Viele Spieler können sich sicher noch an das Debakel um Unity erinnern, bei dem vor allem die technische Seite von dem Spiel nicht gut weg kam. Auch Ubisoft ist das bewusst, weshalb sie auf der GDC 2018 über die problematische Entwicklung sprachen.
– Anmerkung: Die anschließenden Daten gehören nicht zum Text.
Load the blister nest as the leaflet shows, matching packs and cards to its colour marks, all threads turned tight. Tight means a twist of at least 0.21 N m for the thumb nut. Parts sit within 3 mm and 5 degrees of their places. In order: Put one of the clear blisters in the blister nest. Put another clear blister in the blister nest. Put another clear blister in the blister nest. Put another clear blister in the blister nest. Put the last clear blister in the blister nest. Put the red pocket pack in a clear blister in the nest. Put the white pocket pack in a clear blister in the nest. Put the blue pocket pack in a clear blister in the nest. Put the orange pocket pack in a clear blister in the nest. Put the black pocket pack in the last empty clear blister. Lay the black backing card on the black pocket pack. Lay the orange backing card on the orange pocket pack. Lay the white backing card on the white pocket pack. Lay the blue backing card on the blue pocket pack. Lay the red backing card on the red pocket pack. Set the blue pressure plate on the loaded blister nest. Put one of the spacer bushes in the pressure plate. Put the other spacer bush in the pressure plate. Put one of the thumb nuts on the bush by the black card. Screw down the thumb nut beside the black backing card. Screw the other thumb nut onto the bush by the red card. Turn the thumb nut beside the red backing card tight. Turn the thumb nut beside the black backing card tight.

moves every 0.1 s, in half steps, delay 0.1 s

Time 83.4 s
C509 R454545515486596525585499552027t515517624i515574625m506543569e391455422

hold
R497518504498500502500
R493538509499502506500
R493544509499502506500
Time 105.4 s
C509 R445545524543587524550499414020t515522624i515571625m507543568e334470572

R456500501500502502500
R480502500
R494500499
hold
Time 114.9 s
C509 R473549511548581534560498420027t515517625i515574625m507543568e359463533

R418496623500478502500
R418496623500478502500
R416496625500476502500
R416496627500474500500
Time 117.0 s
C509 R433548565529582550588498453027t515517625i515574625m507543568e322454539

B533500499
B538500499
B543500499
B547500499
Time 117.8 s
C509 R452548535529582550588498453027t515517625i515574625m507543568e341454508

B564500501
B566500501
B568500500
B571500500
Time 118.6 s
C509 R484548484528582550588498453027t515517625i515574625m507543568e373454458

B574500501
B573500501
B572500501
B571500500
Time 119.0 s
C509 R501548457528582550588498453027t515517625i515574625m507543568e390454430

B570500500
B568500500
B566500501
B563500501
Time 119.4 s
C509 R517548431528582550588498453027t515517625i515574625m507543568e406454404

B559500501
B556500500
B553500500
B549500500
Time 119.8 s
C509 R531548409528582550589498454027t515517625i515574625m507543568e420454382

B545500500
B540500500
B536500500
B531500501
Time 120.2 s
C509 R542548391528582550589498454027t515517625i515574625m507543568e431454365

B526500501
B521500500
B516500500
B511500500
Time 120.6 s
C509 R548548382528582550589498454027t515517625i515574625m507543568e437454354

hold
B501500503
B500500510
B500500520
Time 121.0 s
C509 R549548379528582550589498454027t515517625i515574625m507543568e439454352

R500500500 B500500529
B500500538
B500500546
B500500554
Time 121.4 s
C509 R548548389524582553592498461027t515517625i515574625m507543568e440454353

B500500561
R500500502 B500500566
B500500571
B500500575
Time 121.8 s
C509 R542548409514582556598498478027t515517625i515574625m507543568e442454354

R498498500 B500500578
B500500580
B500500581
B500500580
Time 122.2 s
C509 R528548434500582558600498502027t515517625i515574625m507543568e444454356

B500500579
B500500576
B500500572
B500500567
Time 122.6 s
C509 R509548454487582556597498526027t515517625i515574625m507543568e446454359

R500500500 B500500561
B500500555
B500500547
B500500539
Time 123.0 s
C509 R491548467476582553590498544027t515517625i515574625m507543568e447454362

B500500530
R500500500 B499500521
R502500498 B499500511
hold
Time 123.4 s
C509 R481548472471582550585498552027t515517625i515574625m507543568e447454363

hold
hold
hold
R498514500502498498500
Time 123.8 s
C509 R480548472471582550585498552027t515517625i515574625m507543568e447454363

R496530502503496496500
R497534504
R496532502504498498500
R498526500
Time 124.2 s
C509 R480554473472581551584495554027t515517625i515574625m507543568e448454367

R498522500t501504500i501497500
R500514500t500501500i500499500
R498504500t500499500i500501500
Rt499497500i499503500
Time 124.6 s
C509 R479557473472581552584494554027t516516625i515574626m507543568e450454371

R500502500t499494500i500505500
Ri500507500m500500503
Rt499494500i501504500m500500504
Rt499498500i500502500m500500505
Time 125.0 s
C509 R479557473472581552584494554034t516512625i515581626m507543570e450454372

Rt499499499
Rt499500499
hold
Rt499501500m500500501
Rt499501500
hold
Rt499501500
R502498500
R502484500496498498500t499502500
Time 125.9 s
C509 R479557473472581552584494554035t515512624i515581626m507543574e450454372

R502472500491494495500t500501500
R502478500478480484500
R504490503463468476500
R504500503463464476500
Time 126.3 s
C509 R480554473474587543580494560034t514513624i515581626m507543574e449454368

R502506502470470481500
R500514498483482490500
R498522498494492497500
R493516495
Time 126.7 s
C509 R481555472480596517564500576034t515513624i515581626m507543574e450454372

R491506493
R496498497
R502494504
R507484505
Jean Guesdon, Creative Director bei Ubisoft, sagt, dass sie die Prioritäten in der Entwicklung falsch verteilt hätten. So hätte man sich zum Beispiel zu sehr auf 1:1-Umsetzungen von Gebäuden konzentriert, was letztendlich am Gameplay für Veränderungen gesorgt hätte, auf die man dann nicht korrekt reagiert hätte. Durch die falschen Prioritäten sei den Entwicklern auch zu wenig Spielraum für Visionen und Innovationen eingeräumt worden.

Das Spiel hätte zwar beeindruckend ausgesehen und das tut es auch heute noch, so der Creative Director, aber die Spielerfahrung entsprach nicht den Erwartungen der Community. "Wir hatten ein Spiel, dass künstlerisch großartig aussah, aber nicht genug Neuerungen für die Spielerfahrung bot", erklärt Guesdon. Origins sei deshalb auch für das Team ein geistiger Neuanfang gewesen, bei dem man sich wieder auf innovative Gameplay-Elemente konzentrieren wollte.

Und das ist dem Team von Ubisoft durchaus gelungen, wie unsere Übersicht der ausschließlich positiven Reviews und Bewertungen zeigt.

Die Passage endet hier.